According to Charles, with opportunities come challenges. The primary challenge concerning the data center industry is reliability and electricity. Data centers are scaling up from the MW-level to the GW-level. E2E reliability of data centers is becoming even more important than ever. In response to the opportunities, Huawei will work with customers and partners to expand the industry space.
Steering Data Centers to the AI Era with Product + Service + Ecosystem
During the summit, Sun Xiaofeng, President of Huawei Data Center Facility & Critical Power Business, delivered a speech titled “Power the Digital Era Forward. ” He stated that as AI large models are penetrating, the surging compute demands drive the expansive growth in data center.
To address the challenges, Huawei strives to build product + service + ecosystem E2E data center solutions that feature fast deployment, flexible cooling, green energy, and ultimate reliability.
Fast deployment: Data centers are fully modularized and prefabricated to ensure high quality and efficient construction.Flexible cooling: Air-liquid fusion and integrated cooling source emerges as the optimal cooling architecture for intelligent computing.Green energy: New generation-grid-load-storage integrated solution is built to ensure the sound operations of intelligent computing centers.Ultimate reliability: Data centers are safeguarded through reliable products and preventive protection.Currently, Huawei’s global service network covers more than 170 countries with over 1800 professional engineers, providing 24/7 technical support.
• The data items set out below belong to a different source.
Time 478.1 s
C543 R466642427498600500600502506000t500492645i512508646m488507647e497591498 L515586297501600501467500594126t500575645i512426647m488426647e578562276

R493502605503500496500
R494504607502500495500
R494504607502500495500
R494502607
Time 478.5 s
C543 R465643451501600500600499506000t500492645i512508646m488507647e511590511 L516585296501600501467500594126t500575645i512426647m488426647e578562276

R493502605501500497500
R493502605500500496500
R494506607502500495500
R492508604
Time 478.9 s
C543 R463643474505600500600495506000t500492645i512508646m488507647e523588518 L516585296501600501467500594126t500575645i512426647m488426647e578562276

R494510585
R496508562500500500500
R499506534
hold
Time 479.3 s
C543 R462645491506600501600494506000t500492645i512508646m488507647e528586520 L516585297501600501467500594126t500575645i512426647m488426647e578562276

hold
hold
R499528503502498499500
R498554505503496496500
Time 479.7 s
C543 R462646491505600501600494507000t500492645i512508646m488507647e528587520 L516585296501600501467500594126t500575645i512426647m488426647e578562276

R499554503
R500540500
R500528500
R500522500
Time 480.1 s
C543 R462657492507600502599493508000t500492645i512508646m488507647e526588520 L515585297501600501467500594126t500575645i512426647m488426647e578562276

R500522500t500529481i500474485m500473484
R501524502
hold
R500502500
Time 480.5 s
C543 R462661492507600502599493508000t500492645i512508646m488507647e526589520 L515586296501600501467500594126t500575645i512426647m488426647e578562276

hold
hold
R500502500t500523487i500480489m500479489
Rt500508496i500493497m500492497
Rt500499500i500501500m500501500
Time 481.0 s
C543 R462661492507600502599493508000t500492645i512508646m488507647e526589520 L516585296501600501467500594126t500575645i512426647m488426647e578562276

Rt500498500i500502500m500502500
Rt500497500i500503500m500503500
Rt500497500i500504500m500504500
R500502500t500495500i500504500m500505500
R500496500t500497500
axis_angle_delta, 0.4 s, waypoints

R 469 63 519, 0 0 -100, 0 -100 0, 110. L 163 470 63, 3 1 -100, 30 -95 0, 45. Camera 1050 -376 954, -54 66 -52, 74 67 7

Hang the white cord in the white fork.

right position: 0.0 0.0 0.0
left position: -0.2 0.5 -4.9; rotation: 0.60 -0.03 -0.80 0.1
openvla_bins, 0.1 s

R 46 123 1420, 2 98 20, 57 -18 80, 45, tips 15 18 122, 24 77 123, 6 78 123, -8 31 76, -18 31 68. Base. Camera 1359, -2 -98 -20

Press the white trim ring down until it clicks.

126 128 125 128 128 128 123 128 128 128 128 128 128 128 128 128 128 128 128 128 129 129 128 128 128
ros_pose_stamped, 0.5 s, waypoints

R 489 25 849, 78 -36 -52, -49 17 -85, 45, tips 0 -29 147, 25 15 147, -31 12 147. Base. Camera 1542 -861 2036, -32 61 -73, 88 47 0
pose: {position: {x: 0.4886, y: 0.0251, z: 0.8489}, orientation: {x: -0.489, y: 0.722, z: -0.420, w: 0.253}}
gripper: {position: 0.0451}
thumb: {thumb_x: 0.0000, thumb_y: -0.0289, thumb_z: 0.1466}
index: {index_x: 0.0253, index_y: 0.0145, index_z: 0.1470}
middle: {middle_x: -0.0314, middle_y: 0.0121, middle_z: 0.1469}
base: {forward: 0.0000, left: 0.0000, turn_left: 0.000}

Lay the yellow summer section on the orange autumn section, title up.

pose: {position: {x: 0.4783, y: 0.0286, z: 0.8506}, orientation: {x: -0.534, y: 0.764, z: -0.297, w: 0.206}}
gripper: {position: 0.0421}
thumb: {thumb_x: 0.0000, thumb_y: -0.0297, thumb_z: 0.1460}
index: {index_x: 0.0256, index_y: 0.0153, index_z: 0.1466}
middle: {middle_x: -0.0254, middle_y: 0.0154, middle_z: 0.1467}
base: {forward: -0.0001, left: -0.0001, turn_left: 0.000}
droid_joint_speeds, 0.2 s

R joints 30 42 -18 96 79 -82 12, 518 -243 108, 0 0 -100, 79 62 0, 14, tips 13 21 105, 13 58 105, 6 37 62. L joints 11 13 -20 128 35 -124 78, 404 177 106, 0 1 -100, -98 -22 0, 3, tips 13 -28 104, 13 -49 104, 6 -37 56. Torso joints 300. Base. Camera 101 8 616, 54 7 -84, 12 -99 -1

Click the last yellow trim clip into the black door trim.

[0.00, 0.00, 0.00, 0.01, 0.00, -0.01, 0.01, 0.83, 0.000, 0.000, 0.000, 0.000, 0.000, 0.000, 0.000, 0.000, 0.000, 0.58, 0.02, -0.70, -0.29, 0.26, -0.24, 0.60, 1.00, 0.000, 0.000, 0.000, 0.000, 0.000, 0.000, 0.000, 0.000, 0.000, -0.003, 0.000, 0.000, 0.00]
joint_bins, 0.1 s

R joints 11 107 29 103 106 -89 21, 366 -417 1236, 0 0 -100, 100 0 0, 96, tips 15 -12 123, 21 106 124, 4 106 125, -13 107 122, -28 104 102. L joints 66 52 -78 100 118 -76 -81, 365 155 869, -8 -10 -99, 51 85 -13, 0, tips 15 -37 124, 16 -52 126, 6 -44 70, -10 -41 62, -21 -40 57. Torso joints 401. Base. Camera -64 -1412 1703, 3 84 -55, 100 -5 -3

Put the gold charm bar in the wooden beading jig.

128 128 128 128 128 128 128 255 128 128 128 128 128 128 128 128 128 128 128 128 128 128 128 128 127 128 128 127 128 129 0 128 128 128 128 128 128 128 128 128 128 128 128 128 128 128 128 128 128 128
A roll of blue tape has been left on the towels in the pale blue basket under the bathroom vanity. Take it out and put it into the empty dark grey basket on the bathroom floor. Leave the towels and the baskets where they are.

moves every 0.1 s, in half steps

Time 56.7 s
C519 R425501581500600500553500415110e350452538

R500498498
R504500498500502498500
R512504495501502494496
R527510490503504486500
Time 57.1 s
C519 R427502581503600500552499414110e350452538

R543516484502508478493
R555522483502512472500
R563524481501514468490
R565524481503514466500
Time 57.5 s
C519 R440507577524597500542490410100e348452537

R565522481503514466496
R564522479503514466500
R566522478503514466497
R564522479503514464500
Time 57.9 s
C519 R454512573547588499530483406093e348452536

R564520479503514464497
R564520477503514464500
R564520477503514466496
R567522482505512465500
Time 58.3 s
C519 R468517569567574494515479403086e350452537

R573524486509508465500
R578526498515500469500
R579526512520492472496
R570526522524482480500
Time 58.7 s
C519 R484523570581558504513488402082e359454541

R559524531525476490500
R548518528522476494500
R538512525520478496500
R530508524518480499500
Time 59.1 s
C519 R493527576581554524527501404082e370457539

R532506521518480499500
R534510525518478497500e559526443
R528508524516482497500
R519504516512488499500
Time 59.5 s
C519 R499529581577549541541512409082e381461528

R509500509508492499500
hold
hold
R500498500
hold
With N+ flagship service centers, Huawei has built a one-hour service radius for its customers.
The ecosystem is a key part for a win-win future of intelligent computing. Huawei works with partners to develop comprehensive E2E solutions and provide customers with one-stop data center services.
During the summit, Huawei and the ASEAN Centre for Energy released a white paper on “Building Next Generation Data Center Facility in ASEAN.” The document provides insights into the status quo, challenges, and trends of data centers in the ASEAN region, and emphasizes that efficient and energy-saving products and solutions should be applied. It also proposes future-oriented policy recommendations for data center markets.
In the ecosystem exhibition area, Huawei showcased scenario-based solutions for large-, medium-, and small-sized data centers, and demonstrated data center consulting, design, integrated development, and delivery capabilities with dozens of ecosystem partners including CIMC, Weichai, CSCEC, and Huashi.
On a special note, the Huawei Outdoor PowerPOD exhibition vehicle made its global debut. The Huawei Outdoor PowerPOD features one power system per container, outdoor deployment, plug-and-play, and high protection rating and reliability. It has become the preferred choice for decoupling the power supply architecture.
A single tree cannot make a forest.
AI is presenting great opportunities. By delving into the industry, aggregating partner ecosystems, and making innovations applicable to transformations, Huawei will continue to help customers build reliable computing infrastructure, accelerating the industry to embrace AI and powering the digital era forward.